Council appoints advisory board

Chapel Hill’s Planning Department will be putting together a new staff advisory board to brainstorm ideas for a revamped affordable housing strategy.

Council members endorsed the idea at a Monday evening work session at the Chapel Hill Library.

“Right now we’re doing a lot of conceptual thinking about this strategy and what we hope it can do,” said Rae Buckley, senior planner for the department’s Division of Housing and Neighborhood Services.

“We want to focus on developing a community understanding of what we mean when we talk about affordable housing.”

Planners have identified two issues that they believe will be critical for the new strategy to address: identifying the town’s preferences for types of affordable housing units and deciding how the town will support the maintenance needs of existing affordable housing.

“Historically, we’ve relied on the market to tell us what the needs are,” Chapel Hill Mayor Mark Kleinschmidt said. “If the market demanded construction of a certain number of condominiums, we have assumed that there is a corresponding demand for those units.”

The town is working with a consulting firm to complete a residential market study to provide data on which demographics are having their affordable housing needs met.

“I’d like to see who have we provided housing for in the past, versus who are our current residents,” Mayor Pro Tem Jim Ward said.

“Does that match up with who we think we’re serving?”

Town policy favors construction of single-family detached housing, but Kleinschmidt said the majority of development applications the council has seen are for multiple-family townhomes and condominiums.

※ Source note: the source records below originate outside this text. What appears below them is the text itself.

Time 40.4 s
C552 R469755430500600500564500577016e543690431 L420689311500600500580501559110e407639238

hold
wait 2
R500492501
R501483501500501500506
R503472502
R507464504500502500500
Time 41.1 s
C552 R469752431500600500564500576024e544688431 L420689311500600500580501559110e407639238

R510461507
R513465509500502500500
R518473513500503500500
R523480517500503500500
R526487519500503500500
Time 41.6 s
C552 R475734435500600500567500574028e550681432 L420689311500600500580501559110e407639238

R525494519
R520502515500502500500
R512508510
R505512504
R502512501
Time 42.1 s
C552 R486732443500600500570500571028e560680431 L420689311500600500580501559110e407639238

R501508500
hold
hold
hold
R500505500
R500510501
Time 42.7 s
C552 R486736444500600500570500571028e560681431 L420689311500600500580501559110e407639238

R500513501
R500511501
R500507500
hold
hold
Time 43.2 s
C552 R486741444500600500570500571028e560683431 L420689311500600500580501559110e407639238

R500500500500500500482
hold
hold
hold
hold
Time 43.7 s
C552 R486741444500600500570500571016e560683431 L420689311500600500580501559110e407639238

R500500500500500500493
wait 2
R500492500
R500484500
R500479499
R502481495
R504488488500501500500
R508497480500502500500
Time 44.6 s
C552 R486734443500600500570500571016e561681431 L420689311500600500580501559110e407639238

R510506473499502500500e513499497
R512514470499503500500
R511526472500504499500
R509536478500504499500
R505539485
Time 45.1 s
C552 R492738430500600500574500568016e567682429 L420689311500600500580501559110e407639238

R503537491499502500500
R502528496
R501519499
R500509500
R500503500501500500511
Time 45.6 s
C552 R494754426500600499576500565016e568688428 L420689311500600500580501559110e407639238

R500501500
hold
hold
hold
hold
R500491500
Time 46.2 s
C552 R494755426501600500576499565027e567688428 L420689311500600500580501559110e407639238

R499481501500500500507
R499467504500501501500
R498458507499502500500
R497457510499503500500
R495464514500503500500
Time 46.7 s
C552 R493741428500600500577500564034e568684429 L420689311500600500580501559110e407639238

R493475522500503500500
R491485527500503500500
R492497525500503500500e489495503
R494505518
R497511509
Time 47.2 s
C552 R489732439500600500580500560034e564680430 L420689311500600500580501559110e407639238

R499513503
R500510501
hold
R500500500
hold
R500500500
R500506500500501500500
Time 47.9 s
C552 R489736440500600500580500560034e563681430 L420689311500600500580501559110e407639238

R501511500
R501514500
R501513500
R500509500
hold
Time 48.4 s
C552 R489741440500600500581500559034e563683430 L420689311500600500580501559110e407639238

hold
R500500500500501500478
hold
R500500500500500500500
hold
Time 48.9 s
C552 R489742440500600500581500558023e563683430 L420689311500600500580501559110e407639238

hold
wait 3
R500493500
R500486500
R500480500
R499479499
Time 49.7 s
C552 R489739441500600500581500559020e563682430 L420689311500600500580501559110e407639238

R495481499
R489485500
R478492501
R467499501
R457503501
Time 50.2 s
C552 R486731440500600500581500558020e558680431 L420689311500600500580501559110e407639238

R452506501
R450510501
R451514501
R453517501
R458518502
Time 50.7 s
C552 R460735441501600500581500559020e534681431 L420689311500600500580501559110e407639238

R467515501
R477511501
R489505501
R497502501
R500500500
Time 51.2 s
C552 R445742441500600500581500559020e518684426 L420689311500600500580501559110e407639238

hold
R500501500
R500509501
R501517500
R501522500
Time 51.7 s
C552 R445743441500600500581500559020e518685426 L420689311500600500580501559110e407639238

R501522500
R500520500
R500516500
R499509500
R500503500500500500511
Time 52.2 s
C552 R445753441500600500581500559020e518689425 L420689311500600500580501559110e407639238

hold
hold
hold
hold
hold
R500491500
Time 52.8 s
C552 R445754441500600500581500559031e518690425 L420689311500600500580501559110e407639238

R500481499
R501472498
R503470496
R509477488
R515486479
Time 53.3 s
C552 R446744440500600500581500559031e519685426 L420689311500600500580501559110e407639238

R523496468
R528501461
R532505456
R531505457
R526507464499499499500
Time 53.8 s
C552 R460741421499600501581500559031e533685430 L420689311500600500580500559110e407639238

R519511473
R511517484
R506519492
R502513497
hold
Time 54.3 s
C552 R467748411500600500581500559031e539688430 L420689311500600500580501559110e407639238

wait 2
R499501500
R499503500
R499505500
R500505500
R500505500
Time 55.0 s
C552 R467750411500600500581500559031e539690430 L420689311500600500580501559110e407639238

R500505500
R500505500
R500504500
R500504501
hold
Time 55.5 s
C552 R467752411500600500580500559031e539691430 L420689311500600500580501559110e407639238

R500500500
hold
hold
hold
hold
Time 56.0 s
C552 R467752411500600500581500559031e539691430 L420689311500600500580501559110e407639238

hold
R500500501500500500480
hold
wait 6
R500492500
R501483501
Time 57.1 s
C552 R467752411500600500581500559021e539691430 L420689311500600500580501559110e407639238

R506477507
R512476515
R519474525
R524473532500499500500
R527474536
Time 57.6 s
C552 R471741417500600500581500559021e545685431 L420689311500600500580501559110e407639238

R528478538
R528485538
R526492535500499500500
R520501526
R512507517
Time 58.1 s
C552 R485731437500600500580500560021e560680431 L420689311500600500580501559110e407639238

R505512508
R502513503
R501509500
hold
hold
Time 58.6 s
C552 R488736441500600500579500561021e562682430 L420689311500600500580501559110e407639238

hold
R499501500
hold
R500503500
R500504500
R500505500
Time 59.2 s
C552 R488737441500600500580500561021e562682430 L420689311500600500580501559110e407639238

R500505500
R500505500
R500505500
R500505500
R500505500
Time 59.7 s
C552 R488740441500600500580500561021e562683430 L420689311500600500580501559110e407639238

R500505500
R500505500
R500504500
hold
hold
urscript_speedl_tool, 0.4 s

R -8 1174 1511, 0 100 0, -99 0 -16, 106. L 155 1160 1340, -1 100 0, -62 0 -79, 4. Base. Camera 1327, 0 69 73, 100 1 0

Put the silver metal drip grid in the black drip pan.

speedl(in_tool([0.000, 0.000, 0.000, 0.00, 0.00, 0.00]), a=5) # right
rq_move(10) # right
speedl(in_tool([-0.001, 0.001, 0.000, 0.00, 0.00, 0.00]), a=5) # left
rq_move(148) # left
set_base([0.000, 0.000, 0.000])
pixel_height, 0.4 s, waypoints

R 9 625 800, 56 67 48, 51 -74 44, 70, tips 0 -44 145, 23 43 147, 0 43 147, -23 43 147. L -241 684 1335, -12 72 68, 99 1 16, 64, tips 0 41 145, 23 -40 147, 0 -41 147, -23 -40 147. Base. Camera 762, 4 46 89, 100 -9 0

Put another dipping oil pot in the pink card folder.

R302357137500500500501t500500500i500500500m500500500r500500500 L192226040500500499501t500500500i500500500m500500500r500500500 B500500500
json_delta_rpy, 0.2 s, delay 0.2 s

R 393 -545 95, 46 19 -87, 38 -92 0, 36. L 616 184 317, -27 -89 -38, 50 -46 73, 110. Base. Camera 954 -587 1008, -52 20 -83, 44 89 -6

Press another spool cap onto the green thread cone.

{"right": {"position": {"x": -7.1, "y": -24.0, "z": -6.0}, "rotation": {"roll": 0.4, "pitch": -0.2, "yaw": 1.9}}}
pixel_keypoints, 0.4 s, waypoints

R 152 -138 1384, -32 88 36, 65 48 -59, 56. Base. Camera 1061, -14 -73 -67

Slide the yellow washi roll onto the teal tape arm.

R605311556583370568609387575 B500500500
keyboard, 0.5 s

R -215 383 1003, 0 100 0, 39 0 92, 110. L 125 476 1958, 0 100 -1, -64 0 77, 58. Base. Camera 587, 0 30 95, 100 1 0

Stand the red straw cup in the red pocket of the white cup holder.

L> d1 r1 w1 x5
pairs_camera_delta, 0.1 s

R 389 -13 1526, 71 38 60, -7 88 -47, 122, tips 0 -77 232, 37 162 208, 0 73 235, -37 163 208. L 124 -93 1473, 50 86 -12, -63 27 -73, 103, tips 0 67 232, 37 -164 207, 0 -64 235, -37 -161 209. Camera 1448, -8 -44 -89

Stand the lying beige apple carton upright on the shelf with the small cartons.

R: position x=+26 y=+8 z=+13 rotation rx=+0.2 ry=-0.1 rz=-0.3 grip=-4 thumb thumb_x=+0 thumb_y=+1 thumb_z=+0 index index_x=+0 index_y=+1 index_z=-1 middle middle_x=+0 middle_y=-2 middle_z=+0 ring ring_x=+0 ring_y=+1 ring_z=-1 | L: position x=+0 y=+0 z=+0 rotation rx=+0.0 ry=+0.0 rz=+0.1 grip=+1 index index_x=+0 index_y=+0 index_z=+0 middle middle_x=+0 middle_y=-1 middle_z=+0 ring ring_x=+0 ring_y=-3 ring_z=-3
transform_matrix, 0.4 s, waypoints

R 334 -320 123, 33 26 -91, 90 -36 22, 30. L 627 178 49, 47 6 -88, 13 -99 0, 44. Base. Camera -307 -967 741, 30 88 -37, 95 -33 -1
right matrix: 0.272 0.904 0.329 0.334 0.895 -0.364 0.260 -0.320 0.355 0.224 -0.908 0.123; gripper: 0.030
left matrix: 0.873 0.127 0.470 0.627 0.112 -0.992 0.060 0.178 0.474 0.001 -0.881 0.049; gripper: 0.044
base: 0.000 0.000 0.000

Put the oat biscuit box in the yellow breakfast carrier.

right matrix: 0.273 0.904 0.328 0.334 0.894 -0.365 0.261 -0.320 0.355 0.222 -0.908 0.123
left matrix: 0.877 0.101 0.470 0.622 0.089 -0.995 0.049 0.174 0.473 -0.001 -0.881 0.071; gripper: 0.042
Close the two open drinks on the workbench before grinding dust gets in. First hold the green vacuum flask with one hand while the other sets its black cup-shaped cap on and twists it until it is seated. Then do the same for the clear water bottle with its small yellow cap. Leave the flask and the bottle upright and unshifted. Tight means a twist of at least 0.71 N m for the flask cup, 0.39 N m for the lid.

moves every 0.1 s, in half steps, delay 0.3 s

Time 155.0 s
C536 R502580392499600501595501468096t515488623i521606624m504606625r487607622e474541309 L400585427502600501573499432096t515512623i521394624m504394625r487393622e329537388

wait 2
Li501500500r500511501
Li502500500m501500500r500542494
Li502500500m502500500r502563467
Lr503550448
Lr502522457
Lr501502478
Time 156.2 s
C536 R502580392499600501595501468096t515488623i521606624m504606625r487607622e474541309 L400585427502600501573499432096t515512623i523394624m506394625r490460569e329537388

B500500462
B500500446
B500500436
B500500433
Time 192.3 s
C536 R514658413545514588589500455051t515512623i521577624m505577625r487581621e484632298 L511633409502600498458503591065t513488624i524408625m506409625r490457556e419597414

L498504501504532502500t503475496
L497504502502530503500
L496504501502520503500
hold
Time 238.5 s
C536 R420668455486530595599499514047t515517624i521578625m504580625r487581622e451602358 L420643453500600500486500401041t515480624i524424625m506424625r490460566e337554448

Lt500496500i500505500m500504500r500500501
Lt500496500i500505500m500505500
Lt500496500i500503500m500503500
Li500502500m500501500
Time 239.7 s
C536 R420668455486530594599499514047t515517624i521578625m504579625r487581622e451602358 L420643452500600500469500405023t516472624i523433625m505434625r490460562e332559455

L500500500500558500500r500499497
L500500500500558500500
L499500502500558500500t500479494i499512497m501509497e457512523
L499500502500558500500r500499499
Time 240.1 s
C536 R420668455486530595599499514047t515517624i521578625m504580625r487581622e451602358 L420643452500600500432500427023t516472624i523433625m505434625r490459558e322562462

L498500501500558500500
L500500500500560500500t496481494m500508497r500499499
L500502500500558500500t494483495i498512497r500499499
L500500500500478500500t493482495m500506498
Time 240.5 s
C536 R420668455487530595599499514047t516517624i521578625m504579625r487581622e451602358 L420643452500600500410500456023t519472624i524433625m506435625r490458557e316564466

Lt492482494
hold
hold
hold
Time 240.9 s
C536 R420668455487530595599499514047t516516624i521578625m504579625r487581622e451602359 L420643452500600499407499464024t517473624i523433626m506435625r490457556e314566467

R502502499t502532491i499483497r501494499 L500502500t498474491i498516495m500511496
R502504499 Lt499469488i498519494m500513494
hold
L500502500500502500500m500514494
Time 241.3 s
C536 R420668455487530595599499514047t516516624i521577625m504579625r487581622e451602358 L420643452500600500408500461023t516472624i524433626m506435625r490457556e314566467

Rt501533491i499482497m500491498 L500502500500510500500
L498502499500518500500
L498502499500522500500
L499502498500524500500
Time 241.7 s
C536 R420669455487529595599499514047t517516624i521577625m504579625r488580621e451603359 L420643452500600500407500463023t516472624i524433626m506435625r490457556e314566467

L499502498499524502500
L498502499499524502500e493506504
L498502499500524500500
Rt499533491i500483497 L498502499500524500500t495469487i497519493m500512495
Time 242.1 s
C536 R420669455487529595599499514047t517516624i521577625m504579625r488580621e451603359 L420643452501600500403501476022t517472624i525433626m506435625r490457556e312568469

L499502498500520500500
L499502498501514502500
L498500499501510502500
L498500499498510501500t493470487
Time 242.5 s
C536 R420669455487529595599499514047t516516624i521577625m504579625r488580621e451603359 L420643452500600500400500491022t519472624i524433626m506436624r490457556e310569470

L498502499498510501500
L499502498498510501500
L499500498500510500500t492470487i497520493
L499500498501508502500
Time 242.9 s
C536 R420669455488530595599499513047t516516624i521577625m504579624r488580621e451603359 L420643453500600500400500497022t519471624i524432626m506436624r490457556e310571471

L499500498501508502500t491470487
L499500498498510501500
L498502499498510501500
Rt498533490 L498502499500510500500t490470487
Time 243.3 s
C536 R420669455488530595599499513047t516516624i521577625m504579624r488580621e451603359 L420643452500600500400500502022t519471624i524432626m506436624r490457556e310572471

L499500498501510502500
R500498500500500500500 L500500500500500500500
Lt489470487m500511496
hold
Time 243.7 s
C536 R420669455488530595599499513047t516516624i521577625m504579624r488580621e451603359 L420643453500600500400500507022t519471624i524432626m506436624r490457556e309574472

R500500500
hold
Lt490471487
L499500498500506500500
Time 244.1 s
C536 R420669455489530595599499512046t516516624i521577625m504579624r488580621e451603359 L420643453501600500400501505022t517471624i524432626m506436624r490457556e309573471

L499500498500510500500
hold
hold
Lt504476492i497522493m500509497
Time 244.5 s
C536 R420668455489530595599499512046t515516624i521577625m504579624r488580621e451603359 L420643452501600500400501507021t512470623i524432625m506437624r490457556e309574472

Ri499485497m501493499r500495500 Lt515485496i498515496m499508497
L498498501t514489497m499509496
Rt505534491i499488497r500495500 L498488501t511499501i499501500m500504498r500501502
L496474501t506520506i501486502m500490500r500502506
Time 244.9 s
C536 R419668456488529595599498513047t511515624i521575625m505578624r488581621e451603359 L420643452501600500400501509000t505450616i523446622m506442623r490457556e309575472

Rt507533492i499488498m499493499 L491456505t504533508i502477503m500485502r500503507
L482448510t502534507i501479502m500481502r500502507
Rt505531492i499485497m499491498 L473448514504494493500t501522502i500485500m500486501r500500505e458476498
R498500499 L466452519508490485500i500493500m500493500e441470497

Council member Ed Harrison said he frequently hears complaints from outsiders that housing in Chapel Hill is too expensive.

“We have almost no police officers, for example, who live in Chapel Hill, and the same goes for our bus drivers,” he said. “It’s not like we aren’t busting our butts to address this.

“Nobody else in the Triangle is having a meeting like this right now.”

Planners also proposed setting aside a yearly portion of the town’s affordable housing funds into a maintenance fund.

Currently, the town reviews maintenance requests on a case-by-case basis to determine whether the buildings can be fixed with federal or local funds.

“We need to come up with good ways of handling both these issues,” Kleinschmidt said. “It’s not one over the other.”

Once the advisory board is formed, town planners will meet with the board several times in the months ahead.

The department expects to bring their first strategy proposal before the council in June 2011.